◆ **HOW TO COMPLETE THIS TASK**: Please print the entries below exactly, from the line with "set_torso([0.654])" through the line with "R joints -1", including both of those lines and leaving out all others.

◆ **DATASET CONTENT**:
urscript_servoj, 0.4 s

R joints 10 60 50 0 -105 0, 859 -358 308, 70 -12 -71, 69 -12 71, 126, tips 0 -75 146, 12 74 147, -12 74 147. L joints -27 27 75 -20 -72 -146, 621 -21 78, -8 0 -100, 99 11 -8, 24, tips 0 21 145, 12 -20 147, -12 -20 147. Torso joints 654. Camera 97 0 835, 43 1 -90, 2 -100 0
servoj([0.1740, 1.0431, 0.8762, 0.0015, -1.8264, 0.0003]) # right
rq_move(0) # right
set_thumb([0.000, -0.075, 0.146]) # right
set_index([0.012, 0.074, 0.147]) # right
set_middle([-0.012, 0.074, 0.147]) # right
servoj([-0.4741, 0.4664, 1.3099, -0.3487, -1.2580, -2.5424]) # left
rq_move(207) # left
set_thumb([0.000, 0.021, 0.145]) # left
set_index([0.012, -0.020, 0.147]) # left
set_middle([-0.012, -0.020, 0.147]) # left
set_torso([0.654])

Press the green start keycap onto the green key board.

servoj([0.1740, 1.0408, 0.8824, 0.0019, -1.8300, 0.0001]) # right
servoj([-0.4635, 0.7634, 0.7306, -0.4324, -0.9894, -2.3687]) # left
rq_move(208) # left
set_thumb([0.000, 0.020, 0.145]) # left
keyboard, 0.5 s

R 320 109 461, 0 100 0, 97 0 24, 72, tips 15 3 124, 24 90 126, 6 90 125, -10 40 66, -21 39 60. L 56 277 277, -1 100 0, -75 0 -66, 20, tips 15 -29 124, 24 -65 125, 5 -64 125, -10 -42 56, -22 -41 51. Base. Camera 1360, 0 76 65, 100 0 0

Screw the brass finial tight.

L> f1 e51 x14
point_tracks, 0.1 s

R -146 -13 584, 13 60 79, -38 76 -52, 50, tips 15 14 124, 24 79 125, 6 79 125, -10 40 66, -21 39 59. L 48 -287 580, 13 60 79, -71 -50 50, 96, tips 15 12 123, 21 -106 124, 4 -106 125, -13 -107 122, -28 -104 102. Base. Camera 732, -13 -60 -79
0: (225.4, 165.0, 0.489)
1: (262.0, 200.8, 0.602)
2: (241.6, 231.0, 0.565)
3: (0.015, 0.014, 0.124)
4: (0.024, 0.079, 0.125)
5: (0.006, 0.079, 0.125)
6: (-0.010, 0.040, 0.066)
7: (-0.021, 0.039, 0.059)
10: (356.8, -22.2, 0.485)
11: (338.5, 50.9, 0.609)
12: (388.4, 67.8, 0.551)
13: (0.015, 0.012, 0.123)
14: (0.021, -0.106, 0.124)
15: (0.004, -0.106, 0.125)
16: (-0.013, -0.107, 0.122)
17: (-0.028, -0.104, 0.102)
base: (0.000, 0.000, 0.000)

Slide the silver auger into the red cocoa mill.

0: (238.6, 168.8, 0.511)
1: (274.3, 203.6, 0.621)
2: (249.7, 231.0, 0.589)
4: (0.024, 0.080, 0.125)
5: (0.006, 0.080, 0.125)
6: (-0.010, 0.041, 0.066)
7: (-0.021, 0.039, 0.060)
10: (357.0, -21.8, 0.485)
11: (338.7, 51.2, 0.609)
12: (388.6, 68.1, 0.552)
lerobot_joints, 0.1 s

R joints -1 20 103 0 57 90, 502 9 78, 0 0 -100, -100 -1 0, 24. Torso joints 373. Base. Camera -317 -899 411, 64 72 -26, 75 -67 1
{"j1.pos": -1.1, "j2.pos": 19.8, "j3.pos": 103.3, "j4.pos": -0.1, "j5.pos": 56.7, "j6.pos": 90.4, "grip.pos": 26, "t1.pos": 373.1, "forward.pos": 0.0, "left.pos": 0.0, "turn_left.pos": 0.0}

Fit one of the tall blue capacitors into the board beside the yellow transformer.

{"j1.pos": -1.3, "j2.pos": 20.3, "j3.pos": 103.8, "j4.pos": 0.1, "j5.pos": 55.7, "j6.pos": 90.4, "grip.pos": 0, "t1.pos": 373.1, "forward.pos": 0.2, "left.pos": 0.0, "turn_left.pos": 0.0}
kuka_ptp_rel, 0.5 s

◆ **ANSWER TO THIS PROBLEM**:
set_torso([0.654])

Press the green start keycap onto the green key board.

servoj([0.1740, 1.0408, 0.8824, 0.0019, -1.8300, 0.0001]) # right
servoj([-0.4635, 0.7634, 0.7306, -0.4324, -0.9894, -2.3687]) # left
rq_move(208) # left
set_thumb([0.000, 0.020, 0.145]) # left
keyboard, 0.5 s

R 320 109 461, 0 100 0, 97 0 24, 72, tips 15 3 124, 24 90 126, 6 90 125, -10 40 66, -21 39 60. L 56 277 277, -1 100 0, -75 0 -66, 20, tips 15 -29 124, 24 -65 125, 5 -64 125, -10 -42 56, -22 -41 51. Base. Camera 1360, 0 76 65, 100 0 0

Screw the brass finial tight.

L> f1 e51 x14
point_tracks, 0.1 s

R -146 -13 584, 13 60 79, -38 76 -52, 50, tips 15 14 124, 24 79 125, 6 79 125, -10 40 66, -21 39 59. L 48 -287 580, 13 60 79, -71 -50 50, 96, tips 15 12 123, 21 -106 124, 4 -106 125, -13 -107 122, -28 -104 102. Base. Camera 732, -13 -60 -79
0: (225.4, 165.0, 0.489)
1: (262.0, 200.8, 0.602)
2: (241.6, 231.0, 0.565)
3: (0.015, 0.014, 0.124)
4: (0.024, 0.079, 0.125)
5: (0.006, 0.079, 0.125)
6: (-0.010, 0.040, 0.066)
7: (-0.021, 0.039, 0.059)
10: (356.8, -22.2, 0.485)
11: (338.5, 50.9, 0.609)
12: (388.4, 67.8, 0.551)
13: (0.015, 0.012, 0.123)
14: (0.021, -0.106, 0.124)
15: (0.004, -0.106, 0.125)
16: (-0.013, -0.107, 0.122)
17: (-0.028, -0.104, 0.102)
base: (0.000, 0.000, 0.000)

Slide the silver auger into the red cocoa mill.

0: (238.6, 168.8, 0.511)
1: (274.3, 203.6, 0.621)
2: (249.7, 231.0, 0.589)
4: (0.024, 0.080, 0.125)
5: (0.006, 0.080, 0.125)
6: (-0.010, 0.041, 0.066)
7: (-0.021, 0.039, 0.060)
10: (357.0, -21.8, 0.485)
11: (338.7, 51.2, 0.609)
12: (388.6, 68.1, 0.552)
lerobot_joints, 0.1 s

R joints -1 20 103 0 57 90, 502 9 78, 0 0 -100, -100 -1 0, 24. Torso joints 373. Base. Camera -317 -899 411, 64 72 -26, 75 -67 1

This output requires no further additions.